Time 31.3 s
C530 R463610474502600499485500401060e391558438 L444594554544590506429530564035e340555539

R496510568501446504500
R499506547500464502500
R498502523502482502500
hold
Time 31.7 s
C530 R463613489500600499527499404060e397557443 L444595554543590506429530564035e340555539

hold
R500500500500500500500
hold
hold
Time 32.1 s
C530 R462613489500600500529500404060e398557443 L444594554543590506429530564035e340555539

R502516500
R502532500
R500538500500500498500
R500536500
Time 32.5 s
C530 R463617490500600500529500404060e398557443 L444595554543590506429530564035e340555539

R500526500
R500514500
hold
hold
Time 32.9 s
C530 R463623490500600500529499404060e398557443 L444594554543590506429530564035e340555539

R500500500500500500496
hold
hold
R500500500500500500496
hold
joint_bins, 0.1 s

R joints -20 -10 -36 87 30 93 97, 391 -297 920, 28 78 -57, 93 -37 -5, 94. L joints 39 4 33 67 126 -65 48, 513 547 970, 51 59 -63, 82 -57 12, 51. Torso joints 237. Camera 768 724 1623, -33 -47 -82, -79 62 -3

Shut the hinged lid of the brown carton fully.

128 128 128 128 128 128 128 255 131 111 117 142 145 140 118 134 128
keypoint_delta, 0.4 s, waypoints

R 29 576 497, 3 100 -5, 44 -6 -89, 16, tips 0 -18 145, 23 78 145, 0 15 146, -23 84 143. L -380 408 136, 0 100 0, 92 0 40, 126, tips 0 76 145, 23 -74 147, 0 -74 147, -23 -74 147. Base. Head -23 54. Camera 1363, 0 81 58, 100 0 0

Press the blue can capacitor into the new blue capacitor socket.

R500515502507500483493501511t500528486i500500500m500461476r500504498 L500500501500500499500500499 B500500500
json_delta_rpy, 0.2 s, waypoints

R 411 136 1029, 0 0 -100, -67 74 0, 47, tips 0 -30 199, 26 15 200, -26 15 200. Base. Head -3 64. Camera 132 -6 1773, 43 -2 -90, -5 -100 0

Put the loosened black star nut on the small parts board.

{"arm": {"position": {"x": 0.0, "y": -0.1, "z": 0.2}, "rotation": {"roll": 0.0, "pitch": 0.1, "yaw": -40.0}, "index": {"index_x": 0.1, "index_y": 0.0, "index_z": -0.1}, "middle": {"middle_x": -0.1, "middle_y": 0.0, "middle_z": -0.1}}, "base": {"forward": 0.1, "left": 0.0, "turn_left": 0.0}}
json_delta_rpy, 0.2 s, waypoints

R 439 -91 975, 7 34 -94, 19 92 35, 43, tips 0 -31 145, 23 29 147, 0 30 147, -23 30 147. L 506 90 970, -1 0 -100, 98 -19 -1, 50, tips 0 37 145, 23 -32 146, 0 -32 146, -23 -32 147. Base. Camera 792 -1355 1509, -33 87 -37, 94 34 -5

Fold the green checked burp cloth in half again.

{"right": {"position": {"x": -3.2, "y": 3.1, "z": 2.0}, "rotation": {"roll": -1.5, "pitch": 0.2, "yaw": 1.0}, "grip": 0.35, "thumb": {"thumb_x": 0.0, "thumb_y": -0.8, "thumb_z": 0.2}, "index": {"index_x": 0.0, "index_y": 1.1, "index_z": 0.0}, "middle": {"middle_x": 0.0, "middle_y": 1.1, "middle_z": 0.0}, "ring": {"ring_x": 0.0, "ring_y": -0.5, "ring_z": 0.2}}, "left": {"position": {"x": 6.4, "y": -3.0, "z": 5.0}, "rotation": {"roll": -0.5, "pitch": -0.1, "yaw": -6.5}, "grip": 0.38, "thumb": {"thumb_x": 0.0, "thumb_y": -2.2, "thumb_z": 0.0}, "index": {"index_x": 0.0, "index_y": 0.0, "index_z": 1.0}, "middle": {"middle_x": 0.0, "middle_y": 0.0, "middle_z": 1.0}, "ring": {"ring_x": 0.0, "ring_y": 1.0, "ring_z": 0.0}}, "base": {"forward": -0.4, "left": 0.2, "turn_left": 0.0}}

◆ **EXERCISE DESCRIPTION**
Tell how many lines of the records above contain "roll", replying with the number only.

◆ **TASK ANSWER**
2